At the American Society of Clinical Oncology's annual meeting last year, researchers from the Mayo Clinic and Biotheranostics used CancerTYPE ID combined with next-generation sequencing to determine the tumor type in 92.5 percent of 3,168 diagnostically ambiguous cases and characterize BRAF mutations in a subset of tumors. Based on this, patients with a variety of BRAF-mutated tumors were eligible for FDA-approved BRAF inhibitors or were able to receive targeted treatment within a clinical trial that they otherwise wouldn't have been able to access.
In another study at ESMO, researchers similarly investigated methods of facilitating CUP patients' access to targeted therapies by directly testing for actionable genetic alterations. In results from the CUPISCO trial, also presented at ESMO, researchers used comprehensive genomic profiling to inform treatment for newly diagnosed CUP patients and reported better progression-free and overall survival for those on molecularly guided therapy compared to patients on standard chemotherapy.
Meanwhile, studies have tried to demonstrate the value of using just gene expression profiling in improving treatment for CUP patients, but there isn't definitive evidence showing that therapy guided by such an assay is superior to empiric chemotherapy, said Xu, citing two examples. In a 2012 trial involving 252 patients with CUP in the US, researchers used a 92-gene cancer classification assay to identify the tissue of origin and provide site-specific treatment to 194 patients. The median overall survival time was 12.5 months compared to less than 10 months for historic control groups treated with empiric chemotherapy.

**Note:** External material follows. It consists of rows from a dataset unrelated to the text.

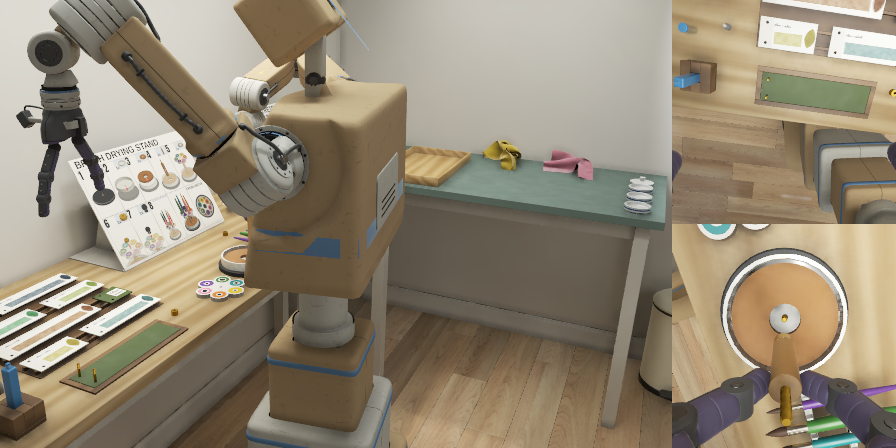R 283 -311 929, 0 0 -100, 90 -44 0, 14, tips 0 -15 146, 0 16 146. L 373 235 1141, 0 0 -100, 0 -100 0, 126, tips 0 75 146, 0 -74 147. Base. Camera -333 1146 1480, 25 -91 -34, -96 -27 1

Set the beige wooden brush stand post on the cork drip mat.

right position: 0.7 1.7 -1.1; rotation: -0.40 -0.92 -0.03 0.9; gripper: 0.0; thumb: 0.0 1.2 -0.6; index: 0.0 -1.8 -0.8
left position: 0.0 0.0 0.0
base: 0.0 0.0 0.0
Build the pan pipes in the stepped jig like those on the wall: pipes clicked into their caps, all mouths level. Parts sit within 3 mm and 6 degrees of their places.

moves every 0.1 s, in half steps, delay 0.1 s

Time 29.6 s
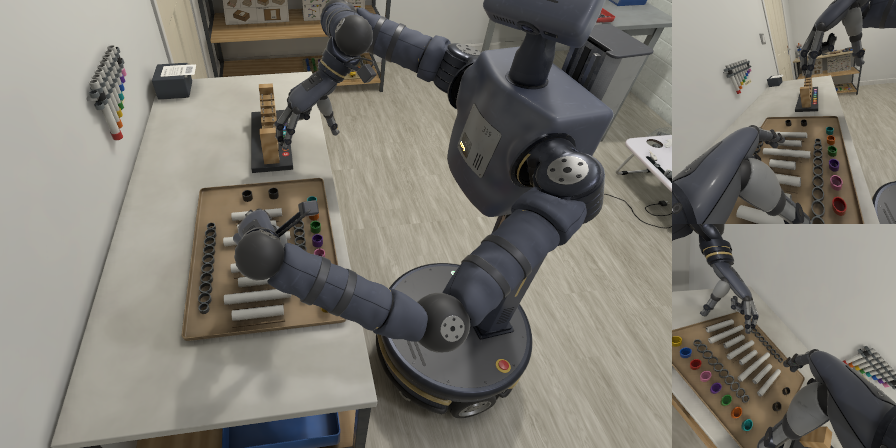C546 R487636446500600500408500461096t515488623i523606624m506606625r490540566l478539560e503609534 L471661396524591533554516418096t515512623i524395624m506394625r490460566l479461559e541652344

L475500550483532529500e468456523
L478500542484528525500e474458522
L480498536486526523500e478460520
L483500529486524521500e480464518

Xu said that trial was meaningful, but because it did not directly compare outcomes with a control arm, it did not establish superiority. A second trial, conducted by researchers from Japan, did not show an improvement in one-year survival for patients with CUP whose therapy was guided by gene expression profiling. "A major issue in this trial was that they did not use a fully validated gene expression assay, so there were some misclassified cases in the trial," said Xu.

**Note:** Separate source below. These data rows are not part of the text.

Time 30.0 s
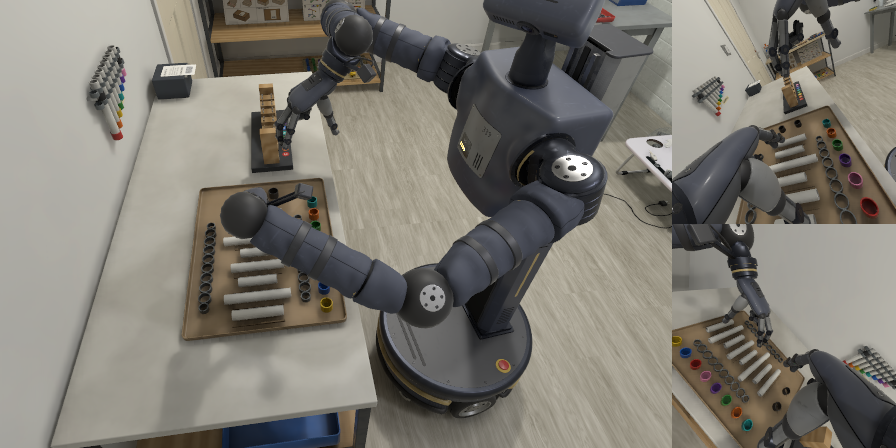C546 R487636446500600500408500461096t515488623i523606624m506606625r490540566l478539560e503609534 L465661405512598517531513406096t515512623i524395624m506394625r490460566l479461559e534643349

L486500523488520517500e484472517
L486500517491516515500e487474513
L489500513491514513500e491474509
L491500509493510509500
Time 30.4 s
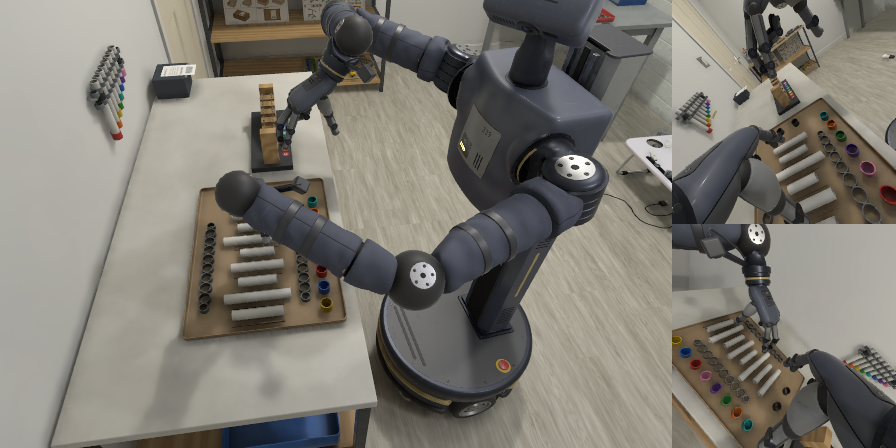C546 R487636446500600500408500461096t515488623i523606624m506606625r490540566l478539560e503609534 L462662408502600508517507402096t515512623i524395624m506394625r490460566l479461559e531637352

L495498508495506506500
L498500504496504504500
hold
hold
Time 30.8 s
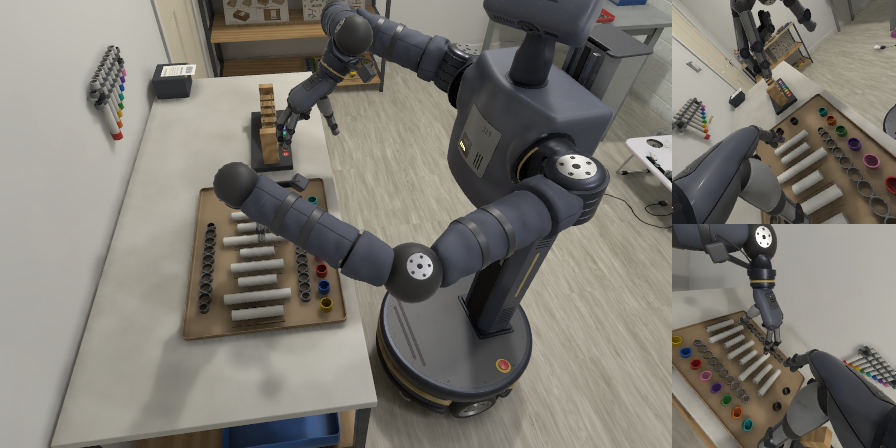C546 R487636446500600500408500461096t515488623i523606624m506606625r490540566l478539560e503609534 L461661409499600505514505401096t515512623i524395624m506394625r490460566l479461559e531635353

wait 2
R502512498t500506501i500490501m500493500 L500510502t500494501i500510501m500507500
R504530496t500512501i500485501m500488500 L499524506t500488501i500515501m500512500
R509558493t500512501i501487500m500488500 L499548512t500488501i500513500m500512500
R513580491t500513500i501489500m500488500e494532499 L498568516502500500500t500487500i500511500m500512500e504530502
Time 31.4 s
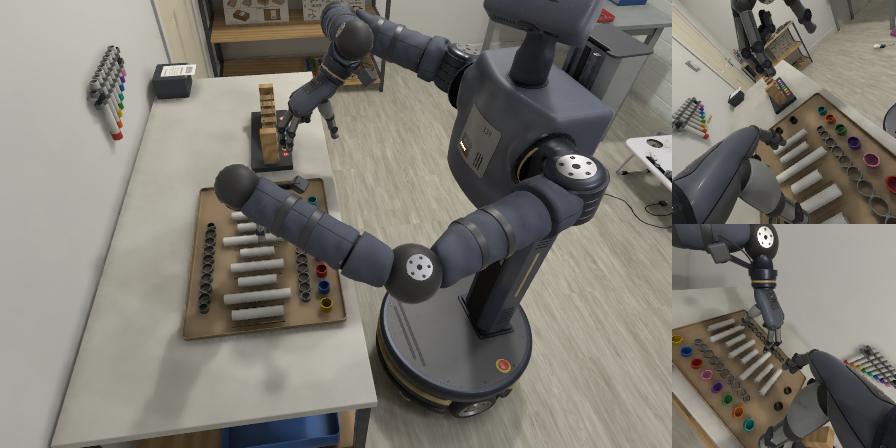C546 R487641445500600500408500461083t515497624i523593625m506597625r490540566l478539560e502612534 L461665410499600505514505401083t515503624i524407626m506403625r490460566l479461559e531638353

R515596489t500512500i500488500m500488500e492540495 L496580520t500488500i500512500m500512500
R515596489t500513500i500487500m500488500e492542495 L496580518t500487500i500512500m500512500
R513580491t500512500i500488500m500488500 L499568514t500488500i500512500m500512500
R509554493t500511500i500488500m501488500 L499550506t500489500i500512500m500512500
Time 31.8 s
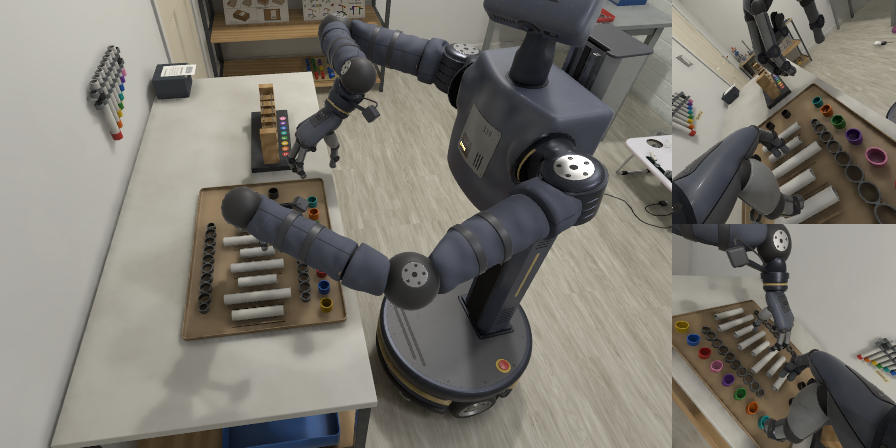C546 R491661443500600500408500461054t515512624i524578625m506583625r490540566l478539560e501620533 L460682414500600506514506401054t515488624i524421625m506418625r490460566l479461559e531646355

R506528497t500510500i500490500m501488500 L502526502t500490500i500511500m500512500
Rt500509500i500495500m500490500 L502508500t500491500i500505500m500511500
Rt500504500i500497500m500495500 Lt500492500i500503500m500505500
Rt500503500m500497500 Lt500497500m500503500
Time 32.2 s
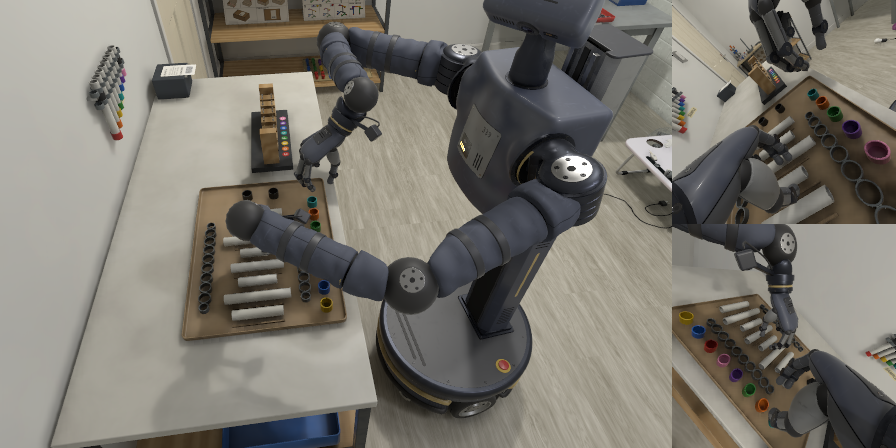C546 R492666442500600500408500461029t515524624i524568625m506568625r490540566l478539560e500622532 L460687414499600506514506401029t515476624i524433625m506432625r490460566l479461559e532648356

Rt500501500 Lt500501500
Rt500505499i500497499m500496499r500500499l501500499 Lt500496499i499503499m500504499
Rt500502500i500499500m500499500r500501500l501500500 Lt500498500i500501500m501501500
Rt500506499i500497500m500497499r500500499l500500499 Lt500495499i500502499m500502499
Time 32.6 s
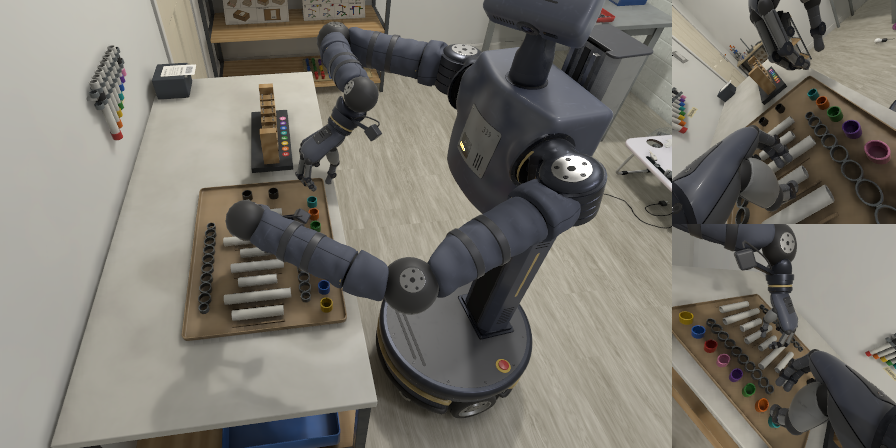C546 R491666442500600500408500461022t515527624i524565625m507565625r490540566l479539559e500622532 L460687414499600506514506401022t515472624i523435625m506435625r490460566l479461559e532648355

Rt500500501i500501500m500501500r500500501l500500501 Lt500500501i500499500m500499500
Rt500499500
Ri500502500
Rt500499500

In the Canhelp-Origin study, one major challenge, Xu said, was recruiting enough patients that truly had CUP. Guidelines require an extensive set of clinical diagnostic tests to identify the site of origin, including immunohistochemical tests, an in-depth medical history, a physical examination with blood tests, and CT scans of the chest, abdomen, and pelvis for all patients, mammography for women, and other symptom-specific tests. A CUP diagnosis is only confirmed if the diagnostic work-up does not definitively identify the primary tumor. "It requires a significant amount of time and work to recruit an adequate number of patients," Xu said.

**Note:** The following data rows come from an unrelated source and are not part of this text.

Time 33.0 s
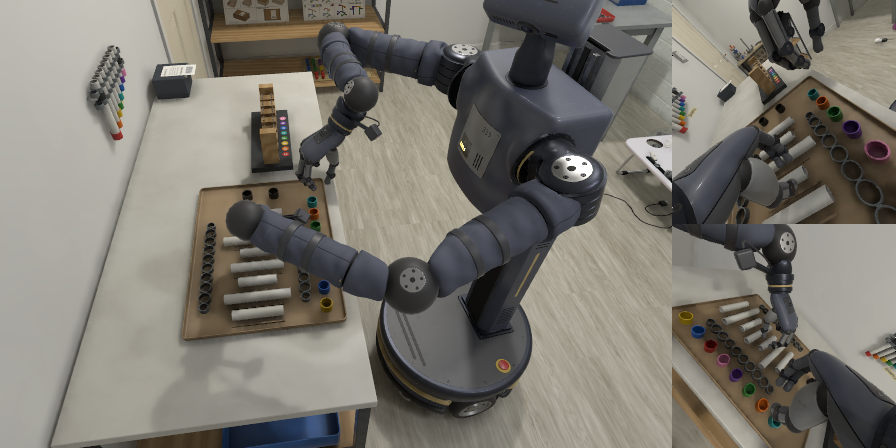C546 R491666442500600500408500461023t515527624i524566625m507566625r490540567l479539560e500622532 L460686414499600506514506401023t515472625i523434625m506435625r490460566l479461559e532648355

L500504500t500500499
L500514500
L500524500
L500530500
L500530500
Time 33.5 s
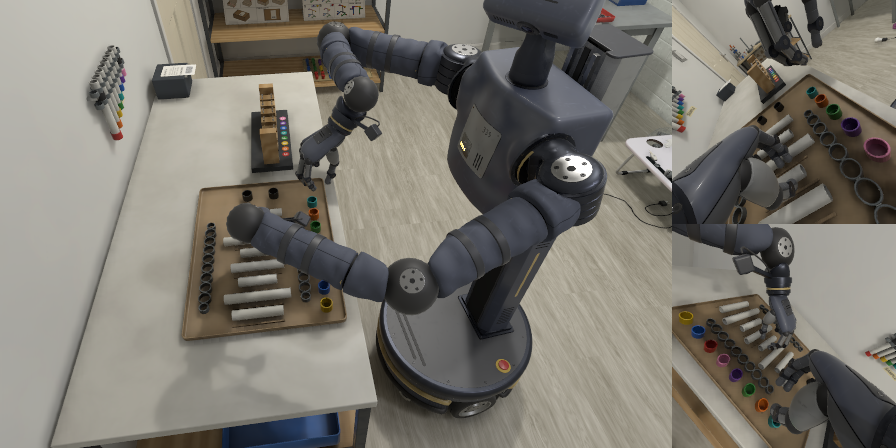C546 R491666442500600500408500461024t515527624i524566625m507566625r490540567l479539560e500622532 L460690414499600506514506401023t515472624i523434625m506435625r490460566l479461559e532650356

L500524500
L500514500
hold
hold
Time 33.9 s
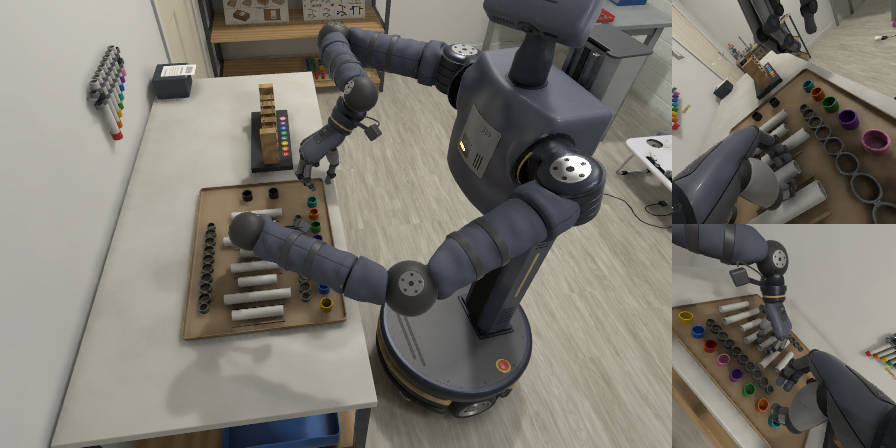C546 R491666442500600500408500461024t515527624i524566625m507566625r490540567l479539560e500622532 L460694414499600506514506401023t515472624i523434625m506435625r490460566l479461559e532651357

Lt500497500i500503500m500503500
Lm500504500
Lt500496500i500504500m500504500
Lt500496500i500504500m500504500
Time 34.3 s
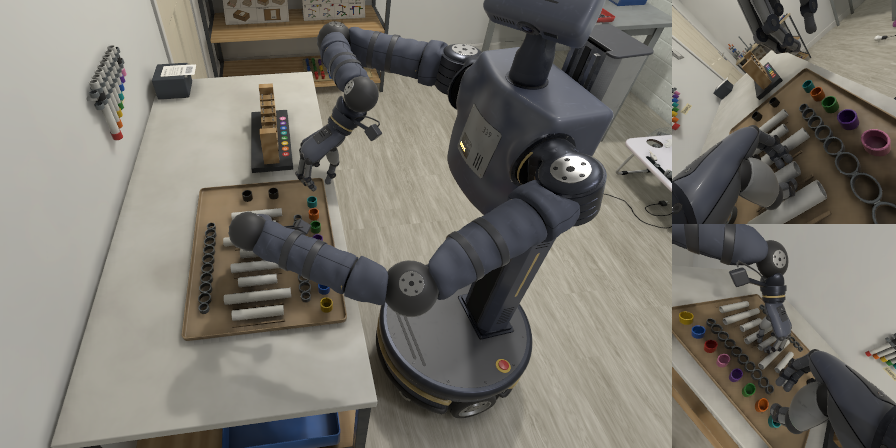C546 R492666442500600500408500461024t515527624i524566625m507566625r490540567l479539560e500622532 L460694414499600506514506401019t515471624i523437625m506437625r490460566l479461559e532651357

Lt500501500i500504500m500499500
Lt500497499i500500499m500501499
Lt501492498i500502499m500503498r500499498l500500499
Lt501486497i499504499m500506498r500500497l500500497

The study took five years to complete due to the challenges of identifying eligible patients. Xu noted that Fudan University Shanghai Cancer Center, where Xichun Hu is director of medical oncology and principal investigator of the study, has established a specialized CUP center and represented an important recruitment site.
The effort researchers expended to find study participants ultimately paid off, according to Xu, as the trial showed that site-specific therapy guided by the Canhelp-Origin test gave patients additional treatment options they wouldn't have had otherwise. "This finding highlights the evolution of targeted therapies and immunotherapies for specific advanced tumor types, which can truly transform the medical landscape for CUP patients," Xu said.